A Cost Effective Approach to Modeling and Managing Large Gas Fields

Yee, David (PHH Petroleum Consultants Ltd.) | Poitevien, Ricot (Apache Canada Ltd.)

OnePetro 

Management of gas reservoirs can be a difficult task if there is a varying degree of interference between wells. This difficulty increases with well count and the number of compressors and inter-connected processing plants. Numerical simulation of the integrated network and reservoir can help substantially. However, stability issues in complex networks and extensive data requirements have made simulation costly for large and complex projects.

With an extremely stable and efficient numerical model combined with data preparation techniques that rely on the use of existing databases and automated techniques, as well as streamlined history matching approaches, it has now become economically viable to use integrated models for large shallow gas properties. Without such a model to predict future performance, there is significant risk of over-building and over-drilling for future development. This paper discusses the setup, calibration and day to day use of an integrated model for a shallow gas field in Southern Saskatchewan, Canada.

Background

The Hatton reservoir has three main productive geological zones, all of which are of low permeability. As of October, 2001 the Hatton gas field in this project contains over 2900 wells with 38 years of production history. Production from the field began in 1964 and was taken over by Fletcher Challenge Energy in the late 1960's. Rapid development started in 1986 and has continued to the present. The field has since been acquired by Apache Canada Limited.

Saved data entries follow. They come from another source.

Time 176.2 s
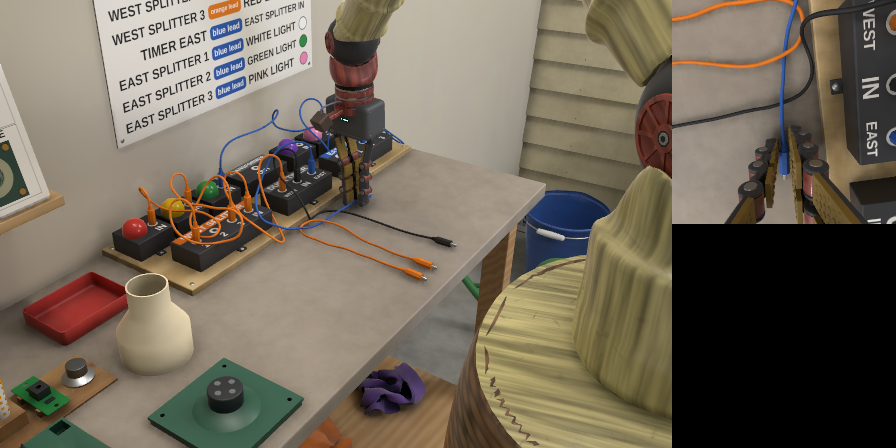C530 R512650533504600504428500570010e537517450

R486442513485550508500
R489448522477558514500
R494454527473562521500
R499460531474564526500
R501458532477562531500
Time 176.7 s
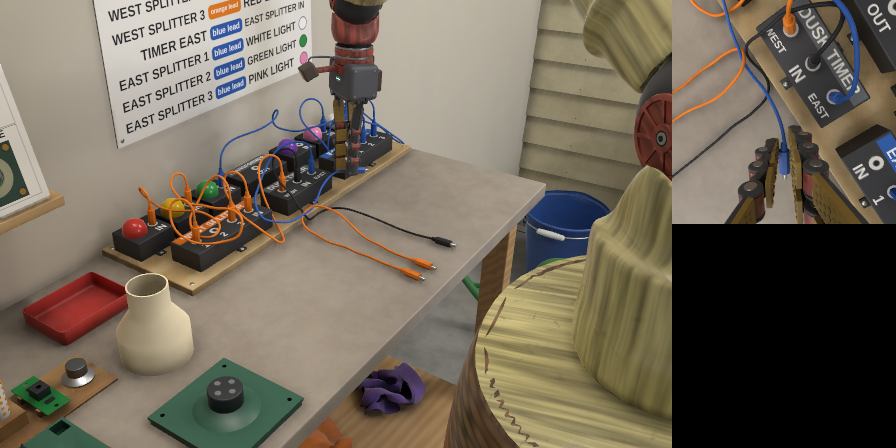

This field has three shallow Cretaceous gas zones, Milk River (MR), Medicine Hat (MH) and Second White Speckled Sandstone (SWS). The MR and MH zones contain shale and silt layers with sandy lenses. The MH pay is all at the top of the formation immediately below the MR. The Milk River and Medicine Hat zones have very low permeability and produce at low rates while the SWS zone has higher permeability and produces at higher initial rates. Productive Milk River exists over the entire field while the Medicine Hat pay disappears to the east and the productive SWS exists only in the extreme south. While the three zones are still segregated in some wells it is now common practice to commingle the upper two zones and segregate the SWS. The Milk River-Medicine Hat well spacing varies from 64.7 to 32.4 ha (160 to 80 acres) while the SWS spacing varies from 259 to 64.7 ha (640 to 160 acres). The main part of the field has been developed under closer spacing and most of the remaining reserves are in the Milk River zone as the other productive zones have less net pay thickness and area and had higher initial producing rates.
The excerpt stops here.